Salmen S, Montilla D, London M, Velázquez D, Berrueta L

Language: Spanish
References: 48
Page: 40-51
PDF size: 276.33 Kb.

ABSTRACT

Introduction. During human immunodeficiency virus (HIV) infection a dysfunction of polymorphonuclear (PMN) cells has been described including a progressively altered superoxide production as disease progression. The NADPH oxidase has been described as a major source of superoxide. The neutrophil NADPH oxidase comprises a plasma membrane-bound cytochrome b558 (which is a heterodimer of one p22-phox and one gp91-phox subunit) and cytosolic subunits, namely p47-phox, p67-phox and p40-phox. During neutrophil activation in response to various agonists, the cytosolic subunits translocate to and associate with the cytochrome b558, a process that results in oxidase activation.
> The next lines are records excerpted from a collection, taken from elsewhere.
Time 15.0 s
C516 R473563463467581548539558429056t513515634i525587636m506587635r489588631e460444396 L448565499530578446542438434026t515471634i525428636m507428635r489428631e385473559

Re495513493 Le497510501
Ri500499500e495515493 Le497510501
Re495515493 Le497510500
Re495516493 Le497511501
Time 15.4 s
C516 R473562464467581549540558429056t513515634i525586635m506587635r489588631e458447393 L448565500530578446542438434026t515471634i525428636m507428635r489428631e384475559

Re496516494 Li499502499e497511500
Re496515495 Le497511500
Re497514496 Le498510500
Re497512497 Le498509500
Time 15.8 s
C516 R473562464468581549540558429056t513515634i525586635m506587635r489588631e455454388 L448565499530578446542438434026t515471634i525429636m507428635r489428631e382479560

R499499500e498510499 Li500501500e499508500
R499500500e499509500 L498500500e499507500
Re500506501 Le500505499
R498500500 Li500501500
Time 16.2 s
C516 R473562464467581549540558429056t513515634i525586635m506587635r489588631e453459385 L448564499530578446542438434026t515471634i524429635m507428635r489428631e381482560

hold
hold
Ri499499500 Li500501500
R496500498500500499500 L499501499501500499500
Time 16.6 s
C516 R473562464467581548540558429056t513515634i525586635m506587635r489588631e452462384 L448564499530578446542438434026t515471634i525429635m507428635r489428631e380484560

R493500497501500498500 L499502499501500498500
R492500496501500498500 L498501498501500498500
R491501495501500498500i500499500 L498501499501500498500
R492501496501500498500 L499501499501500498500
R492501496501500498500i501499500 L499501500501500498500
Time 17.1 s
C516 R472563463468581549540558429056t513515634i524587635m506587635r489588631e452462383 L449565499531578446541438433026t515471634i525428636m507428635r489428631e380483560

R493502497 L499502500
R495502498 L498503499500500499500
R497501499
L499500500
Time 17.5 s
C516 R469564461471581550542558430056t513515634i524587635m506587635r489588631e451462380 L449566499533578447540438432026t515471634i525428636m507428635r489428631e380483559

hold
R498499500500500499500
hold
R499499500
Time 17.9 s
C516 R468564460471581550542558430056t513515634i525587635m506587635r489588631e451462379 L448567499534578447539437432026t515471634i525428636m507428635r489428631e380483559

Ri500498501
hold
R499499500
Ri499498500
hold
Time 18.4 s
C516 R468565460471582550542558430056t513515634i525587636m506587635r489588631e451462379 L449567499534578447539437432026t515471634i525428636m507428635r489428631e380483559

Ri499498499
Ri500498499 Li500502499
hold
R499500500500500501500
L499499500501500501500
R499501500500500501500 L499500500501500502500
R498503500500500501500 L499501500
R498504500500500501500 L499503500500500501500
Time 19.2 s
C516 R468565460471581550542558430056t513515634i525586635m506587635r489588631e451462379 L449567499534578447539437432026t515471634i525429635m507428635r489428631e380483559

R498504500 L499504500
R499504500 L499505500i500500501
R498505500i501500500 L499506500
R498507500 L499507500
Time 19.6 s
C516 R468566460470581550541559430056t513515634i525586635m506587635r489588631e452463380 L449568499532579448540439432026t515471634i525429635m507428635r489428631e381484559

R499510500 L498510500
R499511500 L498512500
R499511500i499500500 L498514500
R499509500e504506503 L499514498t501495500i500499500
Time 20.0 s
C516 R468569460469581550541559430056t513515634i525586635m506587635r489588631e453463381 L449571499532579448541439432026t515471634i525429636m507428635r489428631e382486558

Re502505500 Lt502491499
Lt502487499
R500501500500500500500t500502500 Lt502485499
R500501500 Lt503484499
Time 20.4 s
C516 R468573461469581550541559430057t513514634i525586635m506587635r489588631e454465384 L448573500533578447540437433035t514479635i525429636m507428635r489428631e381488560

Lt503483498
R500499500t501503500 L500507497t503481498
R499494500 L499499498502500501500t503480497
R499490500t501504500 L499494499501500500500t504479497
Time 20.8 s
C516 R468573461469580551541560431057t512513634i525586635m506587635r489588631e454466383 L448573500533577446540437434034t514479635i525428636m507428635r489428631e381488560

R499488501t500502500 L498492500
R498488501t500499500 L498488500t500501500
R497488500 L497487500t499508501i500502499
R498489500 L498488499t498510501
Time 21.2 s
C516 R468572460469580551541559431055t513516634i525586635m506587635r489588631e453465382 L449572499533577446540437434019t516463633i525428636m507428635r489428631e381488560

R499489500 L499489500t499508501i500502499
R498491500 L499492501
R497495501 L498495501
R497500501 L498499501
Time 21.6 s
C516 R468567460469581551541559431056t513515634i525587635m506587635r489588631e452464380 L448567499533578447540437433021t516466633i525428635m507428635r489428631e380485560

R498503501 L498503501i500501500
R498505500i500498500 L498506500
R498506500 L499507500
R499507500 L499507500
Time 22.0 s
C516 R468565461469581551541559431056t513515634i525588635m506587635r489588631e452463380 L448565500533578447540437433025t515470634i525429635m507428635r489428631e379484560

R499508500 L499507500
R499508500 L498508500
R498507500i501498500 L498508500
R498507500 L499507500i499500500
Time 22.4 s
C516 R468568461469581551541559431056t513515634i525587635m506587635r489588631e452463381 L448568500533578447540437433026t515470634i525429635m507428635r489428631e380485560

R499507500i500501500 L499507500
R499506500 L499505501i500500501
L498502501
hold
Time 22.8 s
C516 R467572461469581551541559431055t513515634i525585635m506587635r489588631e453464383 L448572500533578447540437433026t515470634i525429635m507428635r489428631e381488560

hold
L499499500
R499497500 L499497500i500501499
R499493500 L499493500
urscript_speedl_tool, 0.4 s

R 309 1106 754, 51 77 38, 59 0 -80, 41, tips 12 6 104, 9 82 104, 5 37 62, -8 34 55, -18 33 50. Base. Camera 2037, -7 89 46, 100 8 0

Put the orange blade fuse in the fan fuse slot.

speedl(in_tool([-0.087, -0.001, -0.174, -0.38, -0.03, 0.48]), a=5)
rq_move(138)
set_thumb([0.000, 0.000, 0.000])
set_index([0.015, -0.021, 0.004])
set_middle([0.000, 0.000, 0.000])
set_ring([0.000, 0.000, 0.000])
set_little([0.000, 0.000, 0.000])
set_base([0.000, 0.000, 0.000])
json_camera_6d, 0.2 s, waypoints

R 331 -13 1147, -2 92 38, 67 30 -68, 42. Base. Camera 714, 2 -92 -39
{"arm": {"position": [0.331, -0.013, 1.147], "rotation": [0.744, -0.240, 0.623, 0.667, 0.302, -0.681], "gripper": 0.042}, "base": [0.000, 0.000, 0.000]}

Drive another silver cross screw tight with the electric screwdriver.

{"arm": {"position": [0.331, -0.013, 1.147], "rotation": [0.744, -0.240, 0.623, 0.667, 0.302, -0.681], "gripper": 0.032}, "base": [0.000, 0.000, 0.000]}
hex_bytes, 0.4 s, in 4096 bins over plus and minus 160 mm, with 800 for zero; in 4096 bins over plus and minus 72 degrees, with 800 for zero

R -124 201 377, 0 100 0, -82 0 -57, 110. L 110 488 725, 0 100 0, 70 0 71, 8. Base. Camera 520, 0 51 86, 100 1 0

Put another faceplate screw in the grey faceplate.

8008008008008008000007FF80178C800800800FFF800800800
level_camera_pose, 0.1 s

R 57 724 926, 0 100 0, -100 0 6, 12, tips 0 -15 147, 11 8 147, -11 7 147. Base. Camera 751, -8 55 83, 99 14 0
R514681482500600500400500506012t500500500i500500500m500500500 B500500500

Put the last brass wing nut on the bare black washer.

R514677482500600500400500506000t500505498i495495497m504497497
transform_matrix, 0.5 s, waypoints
Therefore, an altered superoxide production could be a consequence of abnormal distribution or translocation of NADPH oxidase components in response to HIV infection. Material and methods. We used several strategies including: confocal microscopy, subcellular fractionation and sucrose gradients, to analyze the cellular distribution of two of the NADPH oxidase components (p22-phox and p47-phox). Results. We observed that in resting cells, a substantial proportion of p22-phox from HIV positive patients is distributed in regions close to the cytoplasmic membrane, sediment in high density sucrose fractions and is located in the citoplasmic insoluble fraction. Additionally, a diffuse cytosolic distribution of p47-phox was observed in neutrophils from HIV infected patients. The results demonstrate an inappropriate cell distribution of NADPH-complex in PMN from HIV positive patients.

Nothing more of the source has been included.